Indeed, with a different attitude, it could be spun as part of a
gracious way of accepting, even celebrating the effective failure
of communism in yet another country. A wise United States might
even quietly crow about it as it paved the way for North Korea to
come into the capitalist embrace.
Instead,
the United States seems determined to be the stumbling-block in
the way of North Korea fairly quietly and gradually moving away
from its threatening ways. By its actions – the invasion of Iraq,
the "axis of evil" rhetoric, the gratuitous slams – it
encourages the North in its rather paranoid belief that the only
way to get the United States to stop "persecuting" you
and to deal with you as a normal country is to have a nuclear weapon,
or at least the potential to have one.
Thus
the suggestion I have been making for months – that the United States
announce it is pulling its troops out of South Korea and leaving
the problem of the North to its neighbors – is unlikely to be heeded,
although acquaintances in Washington claim some people with establishment
connections acknowledge it should at least be an alternative. When
I made the suggestion at a seminar in South Korea, Dr. Yong Soon
Yim of Sungkyunkwan University, whose function was presenting (in
part explaining and in part critiquing) the North Korean point of
view, said he thought the North would consider such a move destabilizing.
However the North Koreans might bluster and demand, he said, deep
down they're glad the American troops are there – not just as a
tripwire and potential target, but as a restraint on a South Korean
regime that might at some point be more confrontational then the
current one.
Yet
for that very reason, the possibility might well make a good negotiating
ploy.
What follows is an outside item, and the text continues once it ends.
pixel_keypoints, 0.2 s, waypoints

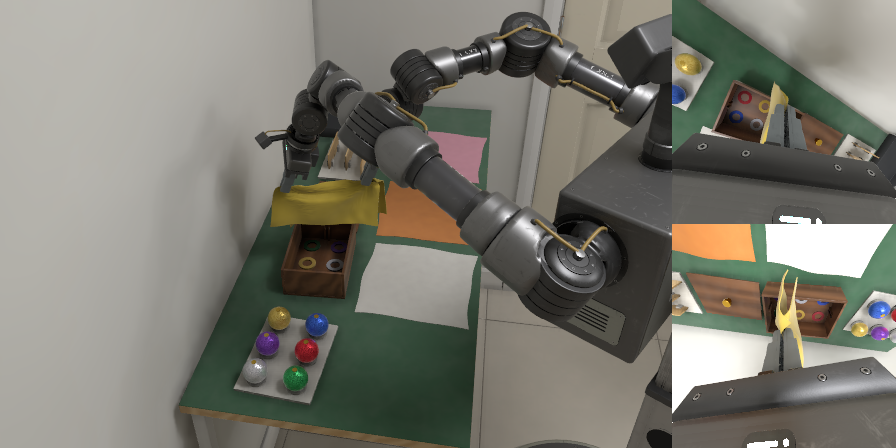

If the North Koreans really fear the potentially destabilizing
potential of a U.S. withdrawal from North Korea, perhaps it could
be floated as a possibility. If the North is recalcitrant on trivia
or postures too much, the U.S. could simply say it was getting tired
of the whole mess and ready to leave the North to the tender mercies
of its neighbors and just pull out of the region – giving the North
a now-meaningless non-aggression treaty on its way out.
Now,
I believe it would be good for the United States to pull out of
South Korea, not least because that could be a prelude to pulling
out of Okinawa (whose troops are mainly in support of the Korean
commitment, not because there's any relationship at all to the defense
of Japan. But the United States for which this would be a good move
would be a non-imperial United States that had decided it was not
all that essential to preserving a wispy balance of power in Asia
(whatever that means this year, or in an Internetted world) or that
the cost of being the biggest dog in Asia was too high for taxpayers.
Unfortunately, that doesn't describe the current gang in Washington.